Face à cette fragmentation des régimes juridiques traitant la santé publique tantôt en tant que droit à protéger, tantôt en tant qu’exception, le Président français appelait en mai 2020 à faire du vaccin contre la Covid-19 un « bien public mondial » qui « n’appartiendra à personne, mais nous appartiendra à tous ». Quinze mois plus tard, force est de constater que ce type de propos n’a pas reçu de traduction juridique. Pourtant des initiatives existent afin d’articuler les intérêts inhérents aux régimes juridiques des droits humains, du commerce, des droits de propriété intellectuelle et de protection de la santé publique. Un groupe d’experts de l’OMS a par exemple élaboré un projet de convention internationale en 2012 visant à concilier le développement économique et l’accès équitable aux produits de santé (Research and Development to Meet Health Needs in Developing Countries: Strengthening Global Financing and Coordination) : pour certaines maladies, il propose la création d’un mécanisme de financement international qui fixerait les priorités en matière de financement de la recherche pharmaceutique et faciliterait le transfert de technologie ainsi que le développement de capacités locales.

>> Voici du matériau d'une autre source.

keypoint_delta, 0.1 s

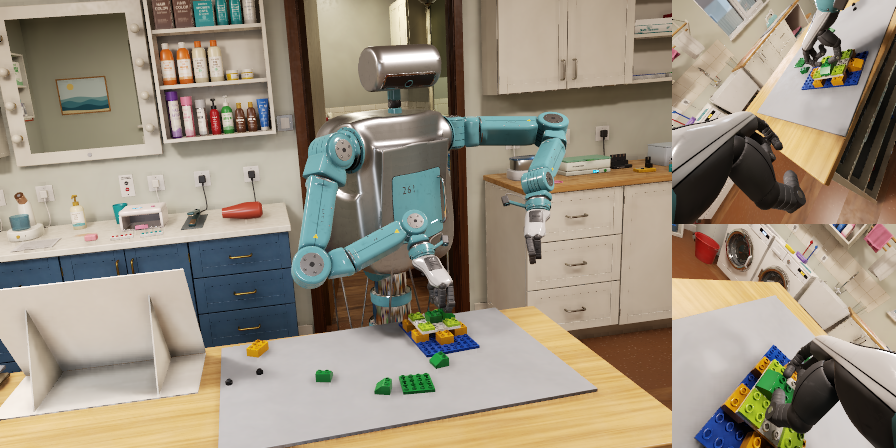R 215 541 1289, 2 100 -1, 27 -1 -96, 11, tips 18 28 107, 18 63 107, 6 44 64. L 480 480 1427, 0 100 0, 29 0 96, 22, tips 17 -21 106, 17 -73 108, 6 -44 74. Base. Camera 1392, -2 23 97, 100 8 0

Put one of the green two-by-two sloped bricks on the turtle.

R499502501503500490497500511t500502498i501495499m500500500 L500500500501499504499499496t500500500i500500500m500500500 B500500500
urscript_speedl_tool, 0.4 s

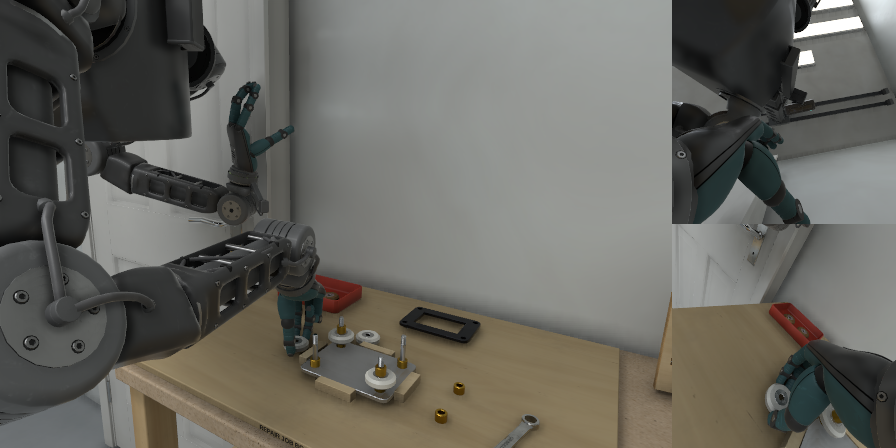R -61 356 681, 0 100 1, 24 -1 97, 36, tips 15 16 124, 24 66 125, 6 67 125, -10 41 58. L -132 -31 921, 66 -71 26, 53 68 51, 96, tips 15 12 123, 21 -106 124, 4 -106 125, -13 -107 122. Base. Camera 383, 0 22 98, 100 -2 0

Il se fonderait sur le principe de dissociation du prix final du médicament par rapport aux coûts de R&D. Alors que les possibilités de conclure une convention multilatérale semblent faibles, les instruments de droit souple ont démontré leur capacité à orienter l’interprétation du droit existant ou à le compléter, en jetant les bases d’une évolution prochaine de ce droit ; la Déclaration de Doha elle-même en est un bon exemple. En ce sens, le rapport du Groupe de haut niveau du Secrétaire général des Nations Unies sur l’accès aux médicaments de 2016 recommandant la mise en place d’un code international pourrait constituer une source d’inspiration pour une action multilatérale dont le centre de gravité pourrait se déplacer à l’OMS.

La voie du soutien mutuel (« mutual supportiveness ») mérite d’être explorée alors que le temps joue contre une sortie de la crise sanitaire et qu’en l’absence d’une prise de conscience qui se traduirait dans un véritable tournant – y compris au niveau du droit – tout porte à croire que cette situation puisse se reproduire prochainement, pour finalement ne plus être constitutive de « circonstances exceptionnelles ».